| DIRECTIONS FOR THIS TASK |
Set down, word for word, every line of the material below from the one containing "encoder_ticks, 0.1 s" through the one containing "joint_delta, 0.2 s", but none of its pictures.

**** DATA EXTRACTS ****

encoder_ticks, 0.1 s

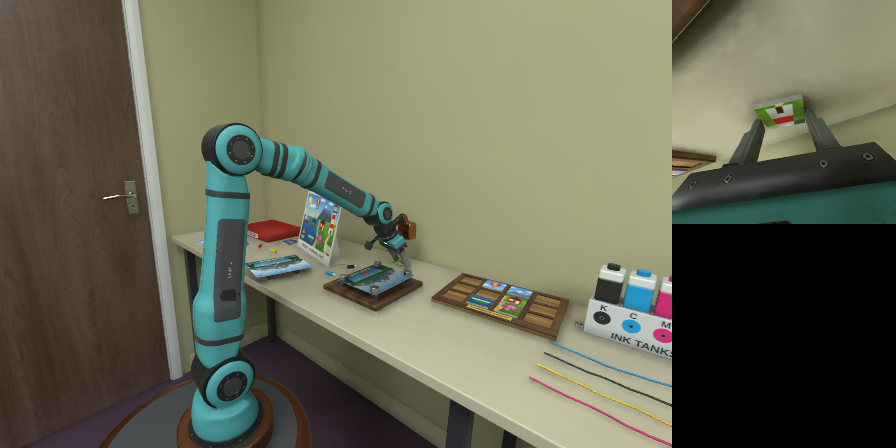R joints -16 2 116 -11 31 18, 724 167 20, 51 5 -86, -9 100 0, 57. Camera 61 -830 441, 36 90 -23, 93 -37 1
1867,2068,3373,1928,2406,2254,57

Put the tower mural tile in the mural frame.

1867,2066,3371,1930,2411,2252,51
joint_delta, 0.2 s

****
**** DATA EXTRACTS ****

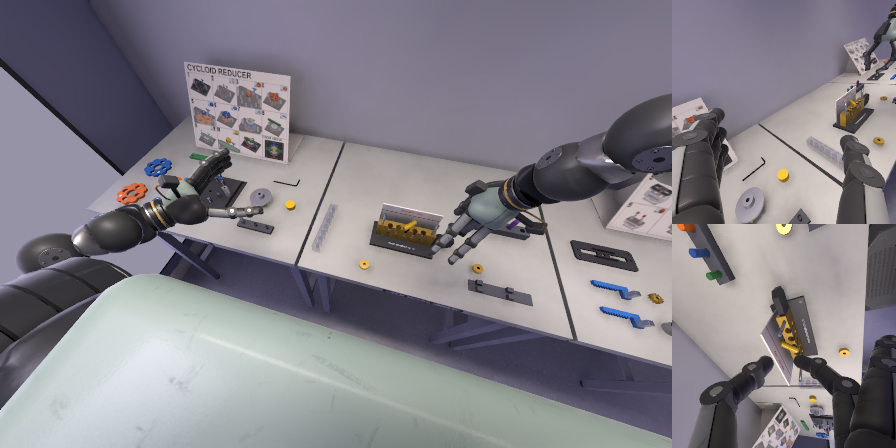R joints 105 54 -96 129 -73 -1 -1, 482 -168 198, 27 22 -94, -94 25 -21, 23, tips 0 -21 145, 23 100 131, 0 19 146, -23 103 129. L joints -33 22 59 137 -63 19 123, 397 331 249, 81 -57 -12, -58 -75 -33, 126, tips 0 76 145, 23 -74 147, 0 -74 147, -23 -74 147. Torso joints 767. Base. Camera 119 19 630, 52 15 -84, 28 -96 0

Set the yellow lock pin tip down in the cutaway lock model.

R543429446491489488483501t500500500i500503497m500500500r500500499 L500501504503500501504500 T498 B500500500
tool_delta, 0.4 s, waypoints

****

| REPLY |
encoder_ticks, 0.1 s

R joints -16 2 116 -11 31 18, 724 167 20, 51 5 -86, -9 100 0, 57. Camera 61 -830 441, 36 90 -23, 93 -37 1
1867,2068,3373,1928,2406,2254,57

Put the tower mural tile in the mural frame.

1867,2066,3371,1930,2411,2252,51
joint_delta, 0.2 s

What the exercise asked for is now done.